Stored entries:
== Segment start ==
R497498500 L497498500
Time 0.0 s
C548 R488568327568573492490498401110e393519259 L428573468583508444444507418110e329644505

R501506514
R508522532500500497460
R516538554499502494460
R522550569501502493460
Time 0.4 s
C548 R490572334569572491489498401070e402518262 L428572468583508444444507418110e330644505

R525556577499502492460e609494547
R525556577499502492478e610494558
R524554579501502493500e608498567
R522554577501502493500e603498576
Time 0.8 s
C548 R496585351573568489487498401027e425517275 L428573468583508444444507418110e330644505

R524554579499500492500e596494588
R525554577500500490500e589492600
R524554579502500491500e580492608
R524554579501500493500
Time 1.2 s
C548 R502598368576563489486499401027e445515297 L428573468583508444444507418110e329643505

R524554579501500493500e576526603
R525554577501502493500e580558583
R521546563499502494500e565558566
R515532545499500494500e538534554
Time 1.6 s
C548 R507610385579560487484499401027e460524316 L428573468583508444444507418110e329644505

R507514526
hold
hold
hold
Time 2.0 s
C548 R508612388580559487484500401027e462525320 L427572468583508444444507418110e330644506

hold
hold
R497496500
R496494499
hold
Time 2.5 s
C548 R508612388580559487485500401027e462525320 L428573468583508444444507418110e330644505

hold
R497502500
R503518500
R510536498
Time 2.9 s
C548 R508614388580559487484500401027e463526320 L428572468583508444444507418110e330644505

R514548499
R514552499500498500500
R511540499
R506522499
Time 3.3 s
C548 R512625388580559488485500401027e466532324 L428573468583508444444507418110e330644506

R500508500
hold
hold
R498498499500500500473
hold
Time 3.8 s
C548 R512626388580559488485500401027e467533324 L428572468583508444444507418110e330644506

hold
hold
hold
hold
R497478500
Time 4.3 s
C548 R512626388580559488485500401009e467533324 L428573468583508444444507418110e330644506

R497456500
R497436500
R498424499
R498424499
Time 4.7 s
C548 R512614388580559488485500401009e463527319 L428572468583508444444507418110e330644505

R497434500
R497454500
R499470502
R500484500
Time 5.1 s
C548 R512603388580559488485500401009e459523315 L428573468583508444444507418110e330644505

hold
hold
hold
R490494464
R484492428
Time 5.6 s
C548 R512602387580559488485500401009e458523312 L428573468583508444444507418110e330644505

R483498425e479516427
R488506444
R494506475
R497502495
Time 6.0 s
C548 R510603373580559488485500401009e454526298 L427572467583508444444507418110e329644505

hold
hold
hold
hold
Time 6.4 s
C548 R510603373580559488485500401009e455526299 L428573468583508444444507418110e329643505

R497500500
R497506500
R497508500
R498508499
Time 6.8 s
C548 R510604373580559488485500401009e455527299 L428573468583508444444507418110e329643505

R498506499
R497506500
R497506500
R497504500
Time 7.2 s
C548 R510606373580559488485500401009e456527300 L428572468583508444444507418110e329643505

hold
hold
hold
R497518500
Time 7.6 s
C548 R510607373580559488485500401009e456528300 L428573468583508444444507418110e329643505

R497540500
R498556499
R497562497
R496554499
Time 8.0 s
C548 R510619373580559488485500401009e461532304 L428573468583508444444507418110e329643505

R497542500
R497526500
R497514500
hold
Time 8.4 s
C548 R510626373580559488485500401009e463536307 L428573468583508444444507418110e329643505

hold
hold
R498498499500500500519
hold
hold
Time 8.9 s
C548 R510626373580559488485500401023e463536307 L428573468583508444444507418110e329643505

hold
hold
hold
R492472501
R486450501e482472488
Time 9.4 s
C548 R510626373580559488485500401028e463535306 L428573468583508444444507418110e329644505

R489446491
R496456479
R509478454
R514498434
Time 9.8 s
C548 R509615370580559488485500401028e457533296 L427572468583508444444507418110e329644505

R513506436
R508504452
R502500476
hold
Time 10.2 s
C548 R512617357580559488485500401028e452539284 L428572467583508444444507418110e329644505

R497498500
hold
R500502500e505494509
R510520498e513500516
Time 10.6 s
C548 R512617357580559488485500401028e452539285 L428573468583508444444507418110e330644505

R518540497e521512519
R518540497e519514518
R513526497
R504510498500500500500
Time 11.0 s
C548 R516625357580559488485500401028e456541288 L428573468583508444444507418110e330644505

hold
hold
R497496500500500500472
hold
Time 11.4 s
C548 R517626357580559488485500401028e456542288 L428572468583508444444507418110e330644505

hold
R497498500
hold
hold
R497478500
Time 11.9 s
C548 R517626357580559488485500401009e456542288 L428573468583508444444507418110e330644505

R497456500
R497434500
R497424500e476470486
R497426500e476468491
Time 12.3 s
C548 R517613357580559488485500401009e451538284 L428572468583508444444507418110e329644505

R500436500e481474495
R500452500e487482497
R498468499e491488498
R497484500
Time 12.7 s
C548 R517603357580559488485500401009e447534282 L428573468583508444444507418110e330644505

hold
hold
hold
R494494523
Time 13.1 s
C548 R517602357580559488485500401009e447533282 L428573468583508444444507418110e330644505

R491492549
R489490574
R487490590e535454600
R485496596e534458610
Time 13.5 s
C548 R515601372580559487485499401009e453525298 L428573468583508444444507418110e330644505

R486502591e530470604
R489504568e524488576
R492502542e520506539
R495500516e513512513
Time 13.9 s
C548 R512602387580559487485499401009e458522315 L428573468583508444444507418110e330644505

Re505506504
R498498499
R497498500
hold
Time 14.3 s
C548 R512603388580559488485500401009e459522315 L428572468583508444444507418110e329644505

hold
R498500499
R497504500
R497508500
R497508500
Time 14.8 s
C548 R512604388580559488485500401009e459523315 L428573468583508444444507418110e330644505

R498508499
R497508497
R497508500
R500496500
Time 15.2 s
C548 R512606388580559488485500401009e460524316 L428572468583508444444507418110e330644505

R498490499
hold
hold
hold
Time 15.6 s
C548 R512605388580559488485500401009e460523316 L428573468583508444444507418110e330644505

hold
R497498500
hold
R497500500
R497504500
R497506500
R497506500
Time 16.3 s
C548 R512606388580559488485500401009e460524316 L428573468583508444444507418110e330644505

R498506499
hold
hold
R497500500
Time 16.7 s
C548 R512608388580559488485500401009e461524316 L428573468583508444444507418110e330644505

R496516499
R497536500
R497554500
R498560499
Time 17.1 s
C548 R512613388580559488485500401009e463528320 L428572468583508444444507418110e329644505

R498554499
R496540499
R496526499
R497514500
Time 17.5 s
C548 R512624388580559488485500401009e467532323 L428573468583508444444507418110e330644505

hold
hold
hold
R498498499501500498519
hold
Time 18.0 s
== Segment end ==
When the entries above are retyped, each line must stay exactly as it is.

R497498500 L497498500
Time 0.0 s
C548 R488568327568573492490498401110e393519259 L428573468583508444444507418110e329644505

R501506514
R508522532500500497460
R516538554499502494460
R522550569501502493460
Time 0.4 s
C548 R490572334569572491489498401070e402518262 L428572468583508444444507418110e330644505

R525556577499502492460e609494547
R525556577499502492478e610494558
R524554579501502493500e608498567
R522554577501502493500e603498576
Time 0.8 s
C548 R496585351573568489487498401027e425517275 L428573468583508444444507418110e330644505

R524554579499500492500e596494588
R525554577500500490500e589492600
R524554579502500491500e580492608
R524554579501500493500
Time 1.2 s
C548 R502598368576563489486499401027e445515297 L428573468583508444444507418110e329643505

R524554579501500493500e576526603
R525554577501502493500e580558583
R521546563499502494500e565558566
R515532545499500494500e538534554
Time 1.6 s
C548 R507610385579560487484499401027e460524316 L428573468583508444444507418110e329644505

R507514526
hold
hold
hold
Time 2.0 s
C548 R508612388580559487484500401027e462525320 L427572468583508444444507418110e330644506

hold
hold
R497496500
R496494499
hold
Time 2.5 s
C548 R508612388580559487485500401027e462525320 L428573468583508444444507418110e330644505

hold
R497502500
R503518500
R510536498
Time 2.9 s
C548 R508614388580559487484500401027e463526320 L428572468583508444444507418110e330644505

R514548499
R514552499500498500500
R511540499
R506522499
Time 3.3 s
C548 R512625388580559488485500401027e466532324 L428573468583508444444507418110e330644506

R500508500
hold
hold
R498498499500500500473
hold
Time 3.8 s
C548 R512626388580559488485500401027e467533324 L428572468583508444444507418110e330644506

hold
hold
hold
hold
R497478500
Time 4.3 s
C548 R512626388580559488485500401009e467533324 L428573468583508444444507418110e330644506

R497456500
R497436500
R498424499
R498424499
Time 4.7 s
C548 R512614388580559488485500401009e463527319 L428572468583508444444507418110e330644505

R497434500
R497454500
R499470502
R500484500
Time 5.1 s
C548 R512603388580559488485500401009e459523315 L428573468583508444444507418110e330644505

hold
hold
hold
R490494464
R484492428
Time 5.6 s
C548 R512602387580559488485500401009e458523312 L428573468583508444444507418110e330644505

R483498425e479516427
R488506444
R494506475
R497502495
Time 6.0 s
C548 R510603373580559488485500401009e454526298 L427572467583508444444507418110e329644505

hold
hold
hold
hold
Time 6.4 s
C548 R510603373580559488485500401009e455526299 L428573468583508444444507418110e329643505

R497500500
R497506500
R497508500
R498508499
Time 6.8 s
C548 R510604373580559488485500401009e455527299 L428573468583508444444507418110e329643505

R498506499
R497506500
R497506500
R497504500
Time 7.2 s
C548 R510606373580559488485500401009e456527300 L428572468583508444444507418110e329643505

hold
hold
hold
R497518500
Time 7.6 s
C548 R510607373580559488485500401009e456528300 L428573468583508444444507418110e329643505

R497540500
R498556499
R497562497
R496554499
Time 8.0 s
C548 R510619373580559488485500401009e461532304 L428573468583508444444507418110e329643505

R497542500
R497526500
R497514500
hold
Time 8.4 s
C548 R510626373580559488485500401009e463536307 L428573468583508444444507418110e329643505

hold
hold
R498498499500500500519
hold
hold
Time 8.9 s
C548 R510626373580559488485500401023e463536307 L428573468583508444444507418110e329643505

hold
hold
hold
R492472501
R486450501e482472488
Time 9.4 s
C548 R510626373580559488485500401028e463535306 L428573468583508444444507418110e329644505

R489446491
R496456479
R509478454
R514498434
Time 9.8 s
C548 R509615370580559488485500401028e457533296 L427572468583508444444507418110e329644505

R513506436
R508504452
R502500476
hold
Time 10.2 s
C548 R512617357580559488485500401028e452539284 L428572467583508444444507418110e329644505

R497498500
hold
R500502500e505494509
R510520498e513500516
Time 10.6 s
C548 R512617357580559488485500401028e452539285 L428573468583508444444507418110e330644505

R518540497e521512519
R518540497e519514518
R513526497
R504510498500500500500
Time 11.0 s
C548 R516625357580559488485500401028e456541288 L428573468583508444444507418110e330644505

hold
hold
R497496500500500500472
hold
Time 11.4 s
C548 R517626357580559488485500401028e456542288 L428572468583508444444507418110e330644505

hold
R497498500
hold
hold
R497478500
Time 11.9 s
C548 R517626357580559488485500401009e456542288 L428573468583508444444507418110e330644505

R497456500
R497434500
R497424500e476470486
R497426500e476468491
Time 12.3 s
C548 R517613357580559488485500401009e451538284 L428572468583508444444507418110e329644505

R500436500e481474495
R500452500e487482497
R498468499e491488498
R497484500
Time 12.7 s
C548 R517603357580559488485500401009e447534282 L428573468583508444444507418110e330644505

hold
hold
hold
R494494523
Time 13.1 s
C548 R517602357580559488485500401009e447533282 L428573468583508444444507418110e330644505

R491492549
R489490574
R487490590e535454600
R485496596e534458610
Time 13.5 s
C548 R515601372580559487485499401009e453525298 L428573468583508444444507418110e330644505

R486502591e530470604
R489504568e524488576
R492502542e520506539
R495500516e513512513
Time 13.9 s
C548 R512602387580559487485499401009e458522315 L428573468583508444444507418110e330644505

Re505506504
R498498499
R497498500
hold
Time 14.3 s
C548 R512603388580559488485500401009e459522315 L428572468583508444444507418110e329644505

hold
R498500499
R497504500
R497508500
R497508500
Time 14.8 s
C548 R512604388580559488485500401009e459523315 L428573468583508444444507418110e330644505

R498508499
R497508497
R497508500
R500496500
Time 15.2 s
C548 R512606388580559488485500401009e460524316 L428572468583508444444507418110e330644505

R498490499
hold
hold
hold
Time 15.6 s
C548 R512605388580559488485500401009e460523316 L428573468583508444444507418110e330644505

hold
R497498500
hold
R497500500
R497504500
R497506500
R497506500
Time 16.3 s
C548 R512606388580559488485500401009e460524316 L428573468583508444444507418110e330644505

R498506499
hold
hold
R497500500
Time 16.7 s
C548 R512608388580559488485500401009e461524316 L428573468583508444444507418110e330644505

R496516499
R497536500
R497554500
R498560499
Time 17.1 s
C548 R512613388580559488485500401009e463528320 L428572468583508444444507418110e329644505

R498554499
R496540499
R496526499
R497514500
Time 17.5 s
C548 R512624388580559488485500401009e467532323 L428573468583508444444507418110e330644505

hold
hold
hold
R498498499501500498519
hold
Time 18.0 s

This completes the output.